En esto se atravesó la elección presidencial, en la que Luis Inácio Lula da Silva, líder de la izquierda, volvería a morder el polvo antes de que en su cuarto intento llegase finalmente al palacio presidencial de Planalto. Un corresponsal anglosajón sufrió un amago de infarto de miocardio y tuvo que ser evacuado a un hospital, adonde yo le seguiría al día siguiente víctima de lo que a todas luces había sido un ataque agudo de estress provocada por tres meses de insomnio y trabajo casi de sol a sol.

Estuvo la visita sorpresa de Fidel Castro, que nos hizo atragantarnos mientras degustábamos un enorme y delicioso pez de río en nuestro restaurante preferido del lago Paranoá. Porque el secretismo se conjuga también en brasileño. Y el viaje de Hugo Chávez, que en aquellos momentos llegó no como el presidente electo de Venezuela sino como una especie de posible redentor de América Latina. En medio de la paranoia de no dejar escapar una noticia teníamos momentos de pausa, en general en mi casa del Lago Sul o en el piso de Giannini, que parecía un zepelín suspendido en la inmensidad de Brasilia. Cuando Humberto agarraba la guitarra y se dejaba ir por tangos y boleros, el güisqui corría alrededor de la piscina y debajo de las palmeras imperiales, mientras él se aclaraba la garganta con su vino tinto preferido. Eran momentos que nunca olvidaré. Este gran argentino lo mismo cantaba una milonga que te pasaba un informe confidencial que a las pocas horas sería la noticia del día. Lo hacía con la misma generosidad que entonaba uno tras otros boleros que nos transportaban al paraíso, mientras el sol de mil colores/segundo de Brasilia jugaba a escenario de película musical. Walter Sotomayor, allí sigue, creciendo muy lejos de su Bolivia natal. A Anny su agencia, Associated Press, se la llevó un buen día a México y allí un mal día apareció muerta, sola, en su piso del DF. Y me cuentan que el portugués ha abierto un maravilloso restaurante con especialidades de su tierra. Ya hace unos años que me dieron las últimas noticias del inmenso Humberto Giannini.

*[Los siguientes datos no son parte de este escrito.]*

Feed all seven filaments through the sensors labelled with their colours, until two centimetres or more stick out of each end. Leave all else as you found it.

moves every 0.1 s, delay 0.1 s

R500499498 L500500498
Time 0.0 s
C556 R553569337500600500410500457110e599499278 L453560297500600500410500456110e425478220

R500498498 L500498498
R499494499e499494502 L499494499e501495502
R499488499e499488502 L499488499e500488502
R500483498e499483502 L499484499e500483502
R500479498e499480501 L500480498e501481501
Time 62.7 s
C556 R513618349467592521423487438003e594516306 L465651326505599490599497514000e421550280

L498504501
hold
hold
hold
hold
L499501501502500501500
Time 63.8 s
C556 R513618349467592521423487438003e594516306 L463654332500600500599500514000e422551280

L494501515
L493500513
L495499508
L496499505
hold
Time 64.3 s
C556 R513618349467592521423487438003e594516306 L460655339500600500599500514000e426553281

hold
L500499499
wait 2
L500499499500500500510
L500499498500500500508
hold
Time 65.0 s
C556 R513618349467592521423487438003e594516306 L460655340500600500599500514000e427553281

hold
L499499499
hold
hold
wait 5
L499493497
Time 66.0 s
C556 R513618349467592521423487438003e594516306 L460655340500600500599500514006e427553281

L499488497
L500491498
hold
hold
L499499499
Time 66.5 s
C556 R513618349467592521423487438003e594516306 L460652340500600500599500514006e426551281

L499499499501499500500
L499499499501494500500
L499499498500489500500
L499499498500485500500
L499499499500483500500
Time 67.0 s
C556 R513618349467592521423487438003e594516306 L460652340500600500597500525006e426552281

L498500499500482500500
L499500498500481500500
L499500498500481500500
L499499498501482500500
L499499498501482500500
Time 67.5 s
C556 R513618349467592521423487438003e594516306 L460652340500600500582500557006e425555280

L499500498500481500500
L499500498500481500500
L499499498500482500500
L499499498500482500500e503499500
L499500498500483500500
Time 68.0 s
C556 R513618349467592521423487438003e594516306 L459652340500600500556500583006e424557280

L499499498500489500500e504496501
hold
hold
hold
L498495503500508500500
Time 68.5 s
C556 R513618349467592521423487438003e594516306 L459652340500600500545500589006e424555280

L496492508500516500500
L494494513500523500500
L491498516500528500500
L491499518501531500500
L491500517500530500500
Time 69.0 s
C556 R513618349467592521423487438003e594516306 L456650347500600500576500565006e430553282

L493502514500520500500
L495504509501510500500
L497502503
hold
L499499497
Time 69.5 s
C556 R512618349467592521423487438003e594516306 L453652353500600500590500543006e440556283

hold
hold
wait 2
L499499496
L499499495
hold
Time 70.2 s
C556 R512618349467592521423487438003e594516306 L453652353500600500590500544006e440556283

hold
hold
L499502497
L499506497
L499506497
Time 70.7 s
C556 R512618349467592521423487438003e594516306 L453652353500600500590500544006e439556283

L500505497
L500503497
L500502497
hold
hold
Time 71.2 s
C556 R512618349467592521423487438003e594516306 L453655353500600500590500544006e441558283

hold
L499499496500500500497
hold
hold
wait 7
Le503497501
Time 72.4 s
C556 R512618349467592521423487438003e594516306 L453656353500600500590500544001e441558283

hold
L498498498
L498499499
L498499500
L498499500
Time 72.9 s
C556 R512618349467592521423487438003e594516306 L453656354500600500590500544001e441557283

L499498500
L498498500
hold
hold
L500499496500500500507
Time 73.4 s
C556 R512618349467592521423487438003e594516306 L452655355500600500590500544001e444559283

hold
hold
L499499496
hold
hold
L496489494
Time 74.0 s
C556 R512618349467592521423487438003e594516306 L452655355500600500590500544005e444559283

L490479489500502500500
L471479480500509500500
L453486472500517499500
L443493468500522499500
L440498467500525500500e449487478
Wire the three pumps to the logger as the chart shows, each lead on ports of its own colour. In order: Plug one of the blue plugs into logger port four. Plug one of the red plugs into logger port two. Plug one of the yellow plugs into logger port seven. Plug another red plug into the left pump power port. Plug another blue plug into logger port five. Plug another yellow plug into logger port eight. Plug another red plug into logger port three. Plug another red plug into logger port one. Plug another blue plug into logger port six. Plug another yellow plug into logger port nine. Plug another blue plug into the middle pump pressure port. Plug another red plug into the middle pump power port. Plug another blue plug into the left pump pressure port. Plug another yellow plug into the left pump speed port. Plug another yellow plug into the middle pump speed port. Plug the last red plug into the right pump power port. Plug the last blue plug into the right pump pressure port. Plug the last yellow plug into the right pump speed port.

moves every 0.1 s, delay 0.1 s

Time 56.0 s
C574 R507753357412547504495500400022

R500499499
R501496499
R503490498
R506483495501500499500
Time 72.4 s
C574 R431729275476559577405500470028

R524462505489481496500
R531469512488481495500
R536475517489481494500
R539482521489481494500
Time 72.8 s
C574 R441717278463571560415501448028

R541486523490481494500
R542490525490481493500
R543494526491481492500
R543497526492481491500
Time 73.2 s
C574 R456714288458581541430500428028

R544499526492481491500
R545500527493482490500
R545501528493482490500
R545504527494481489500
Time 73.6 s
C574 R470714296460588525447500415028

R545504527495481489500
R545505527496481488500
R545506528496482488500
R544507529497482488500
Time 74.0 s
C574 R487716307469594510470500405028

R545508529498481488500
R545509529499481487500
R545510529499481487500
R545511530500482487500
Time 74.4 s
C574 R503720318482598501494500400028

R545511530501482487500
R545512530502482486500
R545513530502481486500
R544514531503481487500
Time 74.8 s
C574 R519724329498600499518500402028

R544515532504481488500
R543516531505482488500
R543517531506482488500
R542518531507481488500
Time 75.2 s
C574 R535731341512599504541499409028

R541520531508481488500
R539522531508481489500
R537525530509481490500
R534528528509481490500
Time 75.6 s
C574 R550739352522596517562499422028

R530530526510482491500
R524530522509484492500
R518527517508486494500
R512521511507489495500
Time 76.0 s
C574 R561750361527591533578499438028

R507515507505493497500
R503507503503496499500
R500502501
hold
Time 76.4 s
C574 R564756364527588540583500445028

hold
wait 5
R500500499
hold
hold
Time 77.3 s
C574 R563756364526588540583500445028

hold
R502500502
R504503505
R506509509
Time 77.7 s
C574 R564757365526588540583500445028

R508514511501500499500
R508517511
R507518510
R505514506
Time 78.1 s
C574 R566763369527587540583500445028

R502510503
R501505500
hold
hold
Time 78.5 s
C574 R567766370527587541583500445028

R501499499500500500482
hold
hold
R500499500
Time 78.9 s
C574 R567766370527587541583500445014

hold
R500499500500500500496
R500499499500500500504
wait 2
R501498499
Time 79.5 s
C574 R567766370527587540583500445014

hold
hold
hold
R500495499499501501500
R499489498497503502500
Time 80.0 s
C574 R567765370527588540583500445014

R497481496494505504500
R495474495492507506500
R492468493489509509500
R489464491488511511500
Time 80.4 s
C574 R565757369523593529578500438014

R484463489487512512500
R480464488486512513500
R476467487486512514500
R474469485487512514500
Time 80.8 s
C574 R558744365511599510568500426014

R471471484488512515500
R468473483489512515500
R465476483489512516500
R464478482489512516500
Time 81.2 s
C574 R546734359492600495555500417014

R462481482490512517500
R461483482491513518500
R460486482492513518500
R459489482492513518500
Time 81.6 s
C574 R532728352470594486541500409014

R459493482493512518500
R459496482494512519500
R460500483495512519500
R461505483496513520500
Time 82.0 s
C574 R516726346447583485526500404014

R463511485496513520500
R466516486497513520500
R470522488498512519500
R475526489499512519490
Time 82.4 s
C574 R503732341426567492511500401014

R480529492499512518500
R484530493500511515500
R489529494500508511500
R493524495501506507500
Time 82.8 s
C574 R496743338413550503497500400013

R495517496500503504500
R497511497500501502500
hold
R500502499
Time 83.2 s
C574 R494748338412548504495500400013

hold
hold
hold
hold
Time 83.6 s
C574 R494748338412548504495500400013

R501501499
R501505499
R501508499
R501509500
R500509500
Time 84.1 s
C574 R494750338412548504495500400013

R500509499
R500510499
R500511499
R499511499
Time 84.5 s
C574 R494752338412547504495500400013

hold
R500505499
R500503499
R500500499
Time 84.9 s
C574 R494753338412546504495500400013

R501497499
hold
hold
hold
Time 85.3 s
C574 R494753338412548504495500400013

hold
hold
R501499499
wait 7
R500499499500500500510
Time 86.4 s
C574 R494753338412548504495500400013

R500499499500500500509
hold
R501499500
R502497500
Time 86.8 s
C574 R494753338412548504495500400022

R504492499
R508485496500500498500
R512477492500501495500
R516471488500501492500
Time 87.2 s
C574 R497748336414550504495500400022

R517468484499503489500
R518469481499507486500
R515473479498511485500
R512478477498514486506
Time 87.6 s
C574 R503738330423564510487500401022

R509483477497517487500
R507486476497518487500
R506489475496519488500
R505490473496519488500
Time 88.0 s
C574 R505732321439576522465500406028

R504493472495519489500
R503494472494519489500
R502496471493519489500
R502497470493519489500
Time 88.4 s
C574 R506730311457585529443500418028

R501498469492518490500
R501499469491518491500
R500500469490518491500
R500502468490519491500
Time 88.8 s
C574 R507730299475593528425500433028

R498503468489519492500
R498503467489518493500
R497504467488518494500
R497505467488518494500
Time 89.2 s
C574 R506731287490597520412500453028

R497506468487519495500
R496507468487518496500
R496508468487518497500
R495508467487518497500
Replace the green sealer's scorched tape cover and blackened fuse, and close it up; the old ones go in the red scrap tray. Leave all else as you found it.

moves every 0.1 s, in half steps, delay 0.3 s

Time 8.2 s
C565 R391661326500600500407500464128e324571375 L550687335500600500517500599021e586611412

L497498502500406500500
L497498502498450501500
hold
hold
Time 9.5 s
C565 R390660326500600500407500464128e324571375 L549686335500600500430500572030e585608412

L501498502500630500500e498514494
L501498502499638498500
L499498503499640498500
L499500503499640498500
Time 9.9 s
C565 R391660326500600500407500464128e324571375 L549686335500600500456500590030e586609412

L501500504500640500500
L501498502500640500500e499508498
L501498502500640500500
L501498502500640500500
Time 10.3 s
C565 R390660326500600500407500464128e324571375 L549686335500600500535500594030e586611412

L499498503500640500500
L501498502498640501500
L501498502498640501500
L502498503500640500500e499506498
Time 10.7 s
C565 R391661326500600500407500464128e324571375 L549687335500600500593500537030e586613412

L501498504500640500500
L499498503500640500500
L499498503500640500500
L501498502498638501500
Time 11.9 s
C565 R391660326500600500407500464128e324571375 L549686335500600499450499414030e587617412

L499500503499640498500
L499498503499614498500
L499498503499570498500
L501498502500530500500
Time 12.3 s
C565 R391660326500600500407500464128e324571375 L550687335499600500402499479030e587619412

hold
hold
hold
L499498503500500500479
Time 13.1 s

Acababa de fallecer en esa sabana rojiza que eligió para vivir y para morir. Eran mis amigos. Siempre serán mis amigos, compañeros de grandes alegrías, de inmensas angustias, enormes risotadas y alguna que otra lágrima coreada por las cuerdas de una guitarra que Humberto había llevado desde Buenos Aires como si fueran las mismísimas reliquias de Santa Teresa de Avila.

Adiós, amigos.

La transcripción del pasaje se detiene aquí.